Un élément de la Police nationale congolaise (PNC), identifié comme Kashinda Tshonga, a été interpellé et présenté lundi lors de la parade hebdomadaire organisée au commissariat provincial de la PNC à Lubumbashi. Il est accusé d’avoir violemment agressé une femme en lui portant un coup avec son arme de type AK-47 au niveau de l’œil gauche dans la nuit de dimanche à lundi, au quartier Karavia.
Selon les informations communiquées lors de cette parade, l’incident a suscité une vive émotion au sein de l’opinion publique locale après la diffusion d’une alerte par le député honoraire Vital Sunzu.
À la suite de cette dénonciation, le commissaire divisionnaire Blaise Kilimbalimba a ordonné l’arrestation immédiate du policier mis en cause.

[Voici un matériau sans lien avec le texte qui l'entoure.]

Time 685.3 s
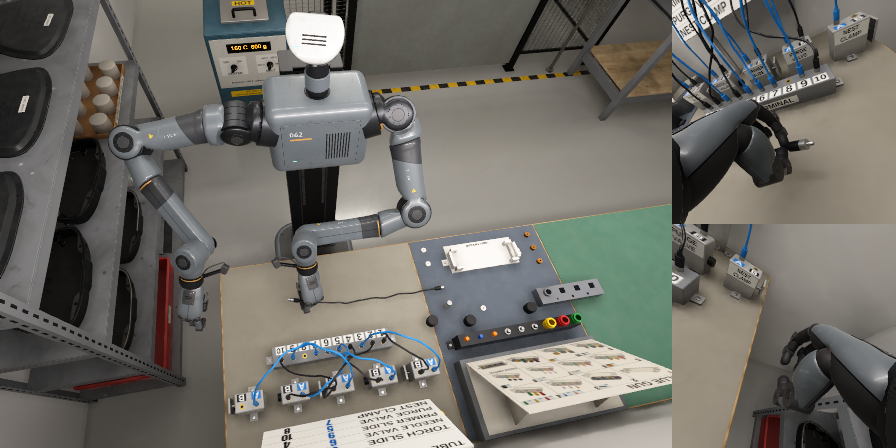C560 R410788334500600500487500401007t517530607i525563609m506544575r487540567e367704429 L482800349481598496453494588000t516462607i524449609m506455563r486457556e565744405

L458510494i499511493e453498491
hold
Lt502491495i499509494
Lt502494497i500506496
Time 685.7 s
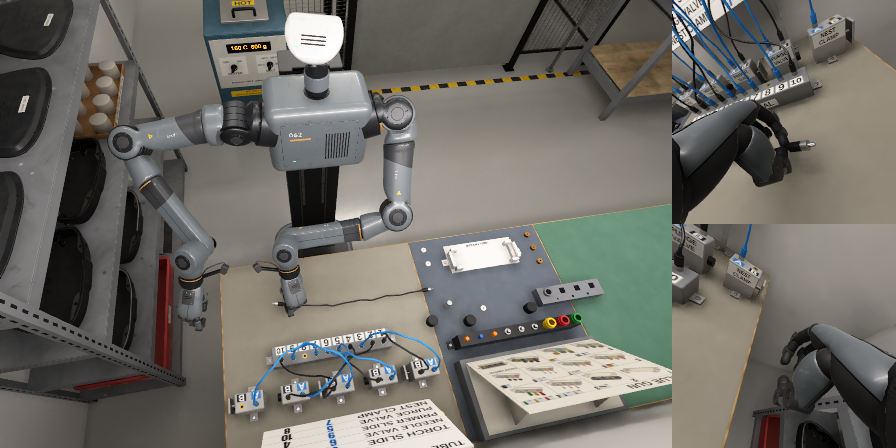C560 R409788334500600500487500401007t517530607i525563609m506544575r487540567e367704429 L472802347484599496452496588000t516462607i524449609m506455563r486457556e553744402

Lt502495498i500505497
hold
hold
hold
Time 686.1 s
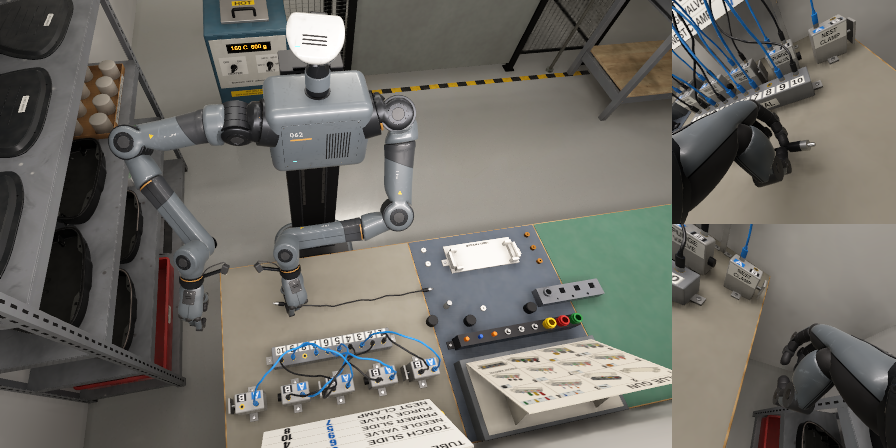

La victime, dont l’identité n’a pas été révélée, a été prise en charge et transférée à la clinique du Golf pour recevoir des soins appropriés. Son état de santé n’a pas été officiellement communiqué par les autorités au moment de la présentation du suspect.

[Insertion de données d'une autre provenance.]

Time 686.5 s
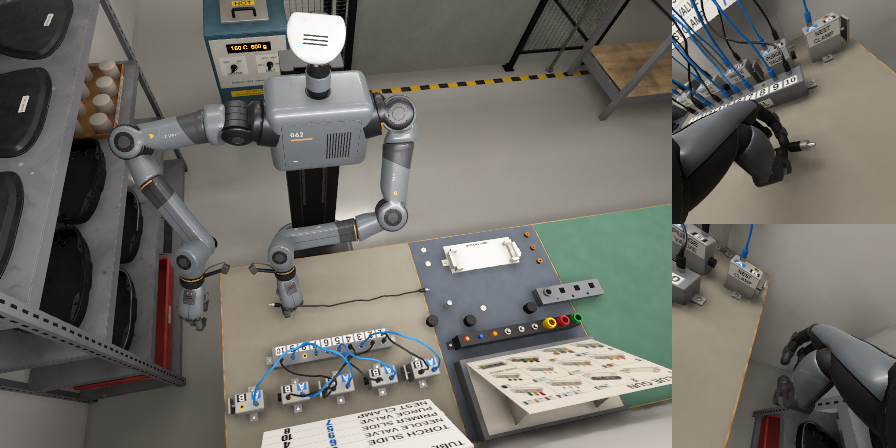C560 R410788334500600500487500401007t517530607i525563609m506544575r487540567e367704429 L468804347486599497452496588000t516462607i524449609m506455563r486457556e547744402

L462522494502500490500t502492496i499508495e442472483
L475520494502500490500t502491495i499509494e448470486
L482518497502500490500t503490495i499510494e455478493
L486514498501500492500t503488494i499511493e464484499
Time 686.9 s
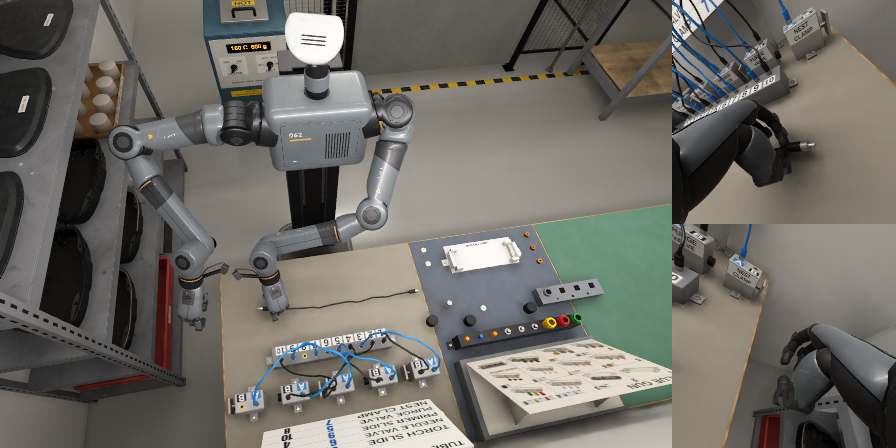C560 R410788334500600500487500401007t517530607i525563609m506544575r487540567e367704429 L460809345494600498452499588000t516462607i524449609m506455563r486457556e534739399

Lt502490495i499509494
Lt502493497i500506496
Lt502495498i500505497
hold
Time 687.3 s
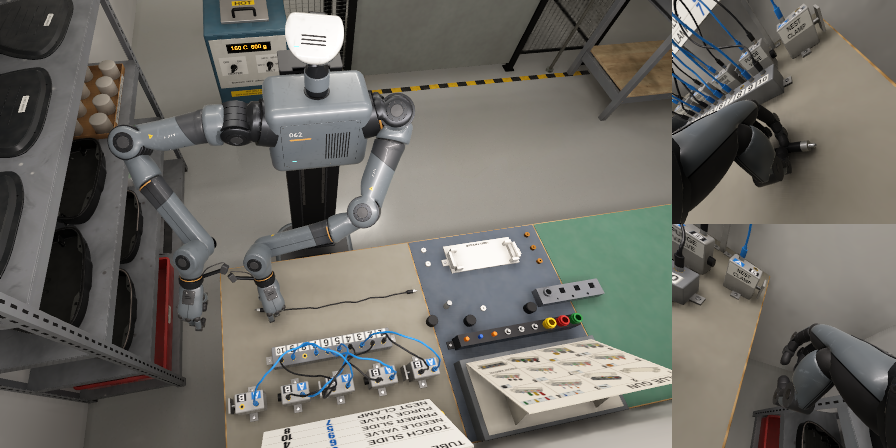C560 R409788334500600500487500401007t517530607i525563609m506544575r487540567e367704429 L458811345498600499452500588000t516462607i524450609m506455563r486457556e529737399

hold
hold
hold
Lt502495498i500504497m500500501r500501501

Lors de son intervention, le commissaire provincial adjoint de la PNC dans le Haut-Katanga a insisté sur la gravité des faits reprochés à l’agent. Les premiers éléments recueillis indiquent que la victime ne se trouvait pas en état d’ébriété au moment de l’agression, contrairement à certaines allégations avancées après l’incident.
Face à la gravité des blessures infligées et aux circonstances de l’affaire, la hiérarchie policière a décidé de mettre le prévenu à la disposition de l’Auditorat militaire. Celui-ci devra désormais répondre de ses actes devant la justice militaire, compétente pour connaître des infractions commises par les membres des forces de sécurité.
Cette affaire relance le débat sur le comportement de certains agents des forces de l’ordre et sur la nécessité de renforcer les mécanismes de discipline et de contrôle au sein de la Police nationale congolaise. Les autorités provinciales ont réaffirmé leur volonté de lutter contre les abus et de sanctionner tout comportement contraire à la mission de protection des citoyens confiée aux forces de sécurité.